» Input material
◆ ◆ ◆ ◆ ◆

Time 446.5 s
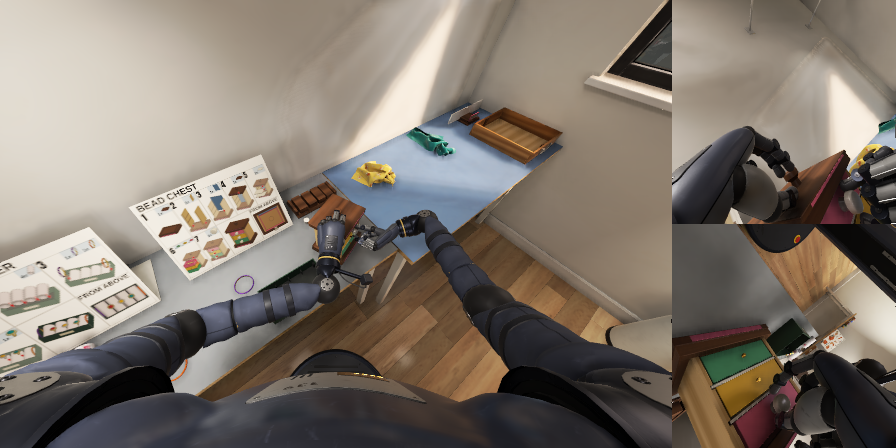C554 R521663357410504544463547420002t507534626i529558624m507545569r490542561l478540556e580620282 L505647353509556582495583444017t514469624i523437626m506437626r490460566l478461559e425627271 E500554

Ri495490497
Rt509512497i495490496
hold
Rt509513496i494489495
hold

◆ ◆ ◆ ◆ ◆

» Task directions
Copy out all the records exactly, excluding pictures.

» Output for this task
Time 446.5 s
C554 R521663357410504544463547420002t507534626i529558624m507545569r490542561l478540556e580620282 L505647353509556582495583444017t514469624i523437626m506437626r490460566l478461559e425627271 E500554

Ri495490497
Rt509512497i495490496
hold
Rt509513496i494489495
hold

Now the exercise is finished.